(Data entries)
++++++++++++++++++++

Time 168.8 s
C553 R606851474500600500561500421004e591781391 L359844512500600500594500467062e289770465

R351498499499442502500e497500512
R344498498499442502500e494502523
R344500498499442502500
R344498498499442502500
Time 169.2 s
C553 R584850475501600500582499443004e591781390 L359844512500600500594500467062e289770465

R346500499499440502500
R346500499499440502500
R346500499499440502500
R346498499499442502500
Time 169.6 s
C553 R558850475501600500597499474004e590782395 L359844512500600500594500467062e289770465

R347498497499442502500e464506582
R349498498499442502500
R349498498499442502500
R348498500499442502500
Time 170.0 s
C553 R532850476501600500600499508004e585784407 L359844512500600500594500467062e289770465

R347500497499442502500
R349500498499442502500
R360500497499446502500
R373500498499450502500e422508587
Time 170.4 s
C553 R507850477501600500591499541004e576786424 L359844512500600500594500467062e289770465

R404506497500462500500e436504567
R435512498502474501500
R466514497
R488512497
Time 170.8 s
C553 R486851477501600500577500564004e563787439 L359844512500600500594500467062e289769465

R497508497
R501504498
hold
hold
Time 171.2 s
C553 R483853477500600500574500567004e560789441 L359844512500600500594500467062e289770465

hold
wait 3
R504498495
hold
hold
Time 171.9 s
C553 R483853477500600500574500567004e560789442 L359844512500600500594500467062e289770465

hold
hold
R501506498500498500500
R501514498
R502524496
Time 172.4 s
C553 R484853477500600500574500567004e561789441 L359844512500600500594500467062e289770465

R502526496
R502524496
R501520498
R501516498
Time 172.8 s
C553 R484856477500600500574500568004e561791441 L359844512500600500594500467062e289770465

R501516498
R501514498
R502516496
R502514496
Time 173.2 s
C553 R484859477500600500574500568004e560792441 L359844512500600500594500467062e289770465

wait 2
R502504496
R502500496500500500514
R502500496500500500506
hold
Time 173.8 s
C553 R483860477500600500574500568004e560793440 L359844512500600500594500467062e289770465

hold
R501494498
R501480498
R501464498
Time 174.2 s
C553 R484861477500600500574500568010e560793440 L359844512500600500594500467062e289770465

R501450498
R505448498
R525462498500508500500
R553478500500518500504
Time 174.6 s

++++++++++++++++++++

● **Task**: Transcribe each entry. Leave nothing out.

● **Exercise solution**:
Time 168.8 s
C553 R606851474500600500561500421004e591781391 L359844512500600500594500467062e289770465

R351498499499442502500e497500512
R344498498499442502500e494502523
R344500498499442502500
R344498498499442502500
Time 169.2 s
C553 R584850475501600500582499443004e591781390 L359844512500600500594500467062e289770465

R346500499499440502500
R346500499499440502500
R346500499499440502500
R346498499499442502500
Time 169.6 s
C553 R558850475501600500597499474004e590782395 L359844512500600500594500467062e289770465

R347498497499442502500e464506582
R349498498499442502500
R349498498499442502500
R348498500499442502500
Time 170.0 s
C553 R532850476501600500600499508004e585784407 L359844512500600500594500467062e289770465

R347500497499442502500
R349500498499442502500
R360500497499446502500
R373500498499450502500e422508587
Time 170.4 s
C553 R507850477501600500591499541004e576786424 L359844512500600500594500467062e289770465

R404506497500462500500e436504567
R435512498502474501500
R466514497
R488512497
Time 170.8 s
C553 R486851477501600500577500564004e563787439 L359844512500600500594500467062e289769465

R497508497
R501504498
hold
hold
Time 171.2 s
C553 R483853477500600500574500567004e560789441 L359844512500600500594500467062e289770465

hold
wait 3
R504498495
hold
hold
Time 171.9 s
C553 R483853477500600500574500567004e560789442 L359844512500600500594500467062e289770465

hold
hold
R501506498500498500500
R501514498
R502524496
Time 172.4 s
C553 R484853477500600500574500567004e561789441 L359844512500600500594500467062e289770465

R502526496
R502524496
R501520498
R501516498
Time 172.8 s
C553 R484856477500600500574500568004e561791441 L359844512500600500594500467062e289770465

R501516498
R501514498
R502516496
R502514496
Time 173.2 s
C553 R484859477500600500574500568004e560792441 L359844512500600500594500467062e289770465

wait 2
R502504496
R502500496500500500514
R502500496500500500506
hold
Time 173.8 s
C553 R483860477500600500574500568004e560793440 L359844512500600500594500467062e289770465

hold
R501494498
R501480498
R501464498
Time 174.2 s
C553 R484861477500600500574500568010e560793440 L359844512500600500594500467062e289770465

R501450498
R505448498
R525462498500508500500
R553478500500518500504
Time 174.6 s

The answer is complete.